Je Bent of je Bent niet
De weekend clinic Academische Rijkunst van Bent Branderup zit er weer op. Dit keer mocht ik meedoen als actieve deelnemer. Al twee keer eerder had ik als theoriedeelnemer meegedaan. Het hele programma is als een liturgie zonder religie: 8 deelnemers krijgen drie maal een half uur les in een strak schema tussen zaterdag 9 uur en zondag 15 uur. De drie blokken praktijk worden omzoomd door theoriegedeelten: De grootmeester houdt monologen van ongeveer anderhalf uur over fysieke training en pedagogische aspecten. Het afsluitende praatje op zondag heeft een meer inspirerend karakter.
Zo ging het afgelopen weekend en zo ging het de vorige twee keren. Dezelfde strakke opbouw, het zelfde moordende tempo in de monologen die sommige luisteraars na een half uur naar adem doen happen (of zijn ze afgehaakt en gapen ze?) en ook dezelfde nietsontziende feedback op de actieve deelnemers.
Enige twijfel over de juistheid van zijn opvattingen ontbeert Bent geheel. Zijn schat aan kennis en kunde op het gebied van paarden is overweldigend. Af en toe vang ik wat gesprekken op van de overwegend vrouwelijke aanwezigen. Sommigen voelen zich geïntimideerd door zijn manier van doen en voelen zich prettiger bij een leraar als Christopher Dahlgren. Een meer aaibare man en zonder dat strakke, anachronistische uiterlijk. “Christopher springt door de bak en is echt met je bezig”. Bent komt eigenlijk nooit uit zijn stoel. Of ja toch! In mijn tweede les liet hij me voelen hoe ik mijn knieën moest gebruiken bij het rijden en hij nam zelfs even mijn paard over om de renvers voor te doen.

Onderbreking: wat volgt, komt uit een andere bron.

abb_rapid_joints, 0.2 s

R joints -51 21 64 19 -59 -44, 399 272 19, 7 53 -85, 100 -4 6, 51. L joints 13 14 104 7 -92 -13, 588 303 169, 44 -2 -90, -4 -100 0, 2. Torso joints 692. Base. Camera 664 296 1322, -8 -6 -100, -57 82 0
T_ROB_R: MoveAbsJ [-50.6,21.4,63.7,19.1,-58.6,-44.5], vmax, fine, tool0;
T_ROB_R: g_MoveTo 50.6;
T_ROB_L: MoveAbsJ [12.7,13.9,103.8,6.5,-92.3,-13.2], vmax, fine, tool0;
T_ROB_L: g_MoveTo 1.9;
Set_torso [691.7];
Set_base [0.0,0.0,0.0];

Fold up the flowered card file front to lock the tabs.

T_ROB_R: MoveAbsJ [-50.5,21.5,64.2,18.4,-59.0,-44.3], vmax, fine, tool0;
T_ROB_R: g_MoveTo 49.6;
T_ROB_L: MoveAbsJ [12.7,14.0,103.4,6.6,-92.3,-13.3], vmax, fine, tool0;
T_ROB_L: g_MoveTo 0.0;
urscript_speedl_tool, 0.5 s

Drie deelnemers halen hun grondwerk en longe-test. Bent reikt hen het begeerde bewijsstuk van hun kunnen uit: een eenvoudig bonnetje met zijn handtekening. In te wisselen bij het in de toekomst mogelijk behalen van de volgende test (Squire). Hij begeleidt het uitreiken met een simpele handdruk. Geen kussen, bloemen of andere fratsen. Is hij kil, onmenselijk zoals wel gezegd wordt?

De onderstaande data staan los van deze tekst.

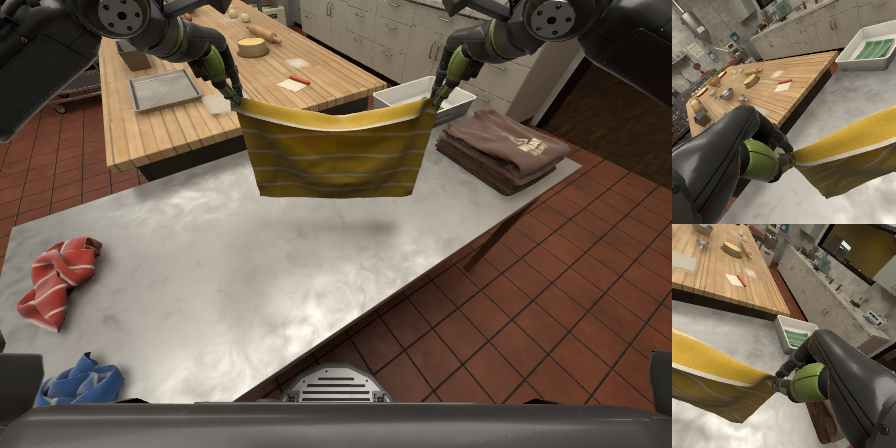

Nee, dat vind ik niet. Juist in de paardenwereld die de laatste decennia zo vervrouwelijkt is, werkt zijn aanpak ontnuchterend. “What you see is what you get”. Het afstandelijke, de protocollen, het strakke schema, alles is gericht op zijn missie: Het laten herleven van de kunst van het paardrijden zoals “The Old Masters” dat eeuwen geleden konden. “The Art” staat centraal en daarmee de persoonlijke ontwikkeling van iedereen die iets in die kunst wil bereiken.
Het vergt veel van je als deelnemer om hem te volgen. Maar uit zijn ellelange monologen die eigenlijk elke keer ongeveer hetzelfde zijn kun je telkens weer wat nieuws halen. Het is een oefening in concentratie en volharding. Net als het oefenen van de kunst met je paard zelf. Uitzonderlijk in een maatschappij waar zoveel mensen alleen dingen doen die ‘leuk’ zijn. Maar fun voor de fun verveelt gauw. The Art of Horsemanship is serious business en juist daarom is het fun!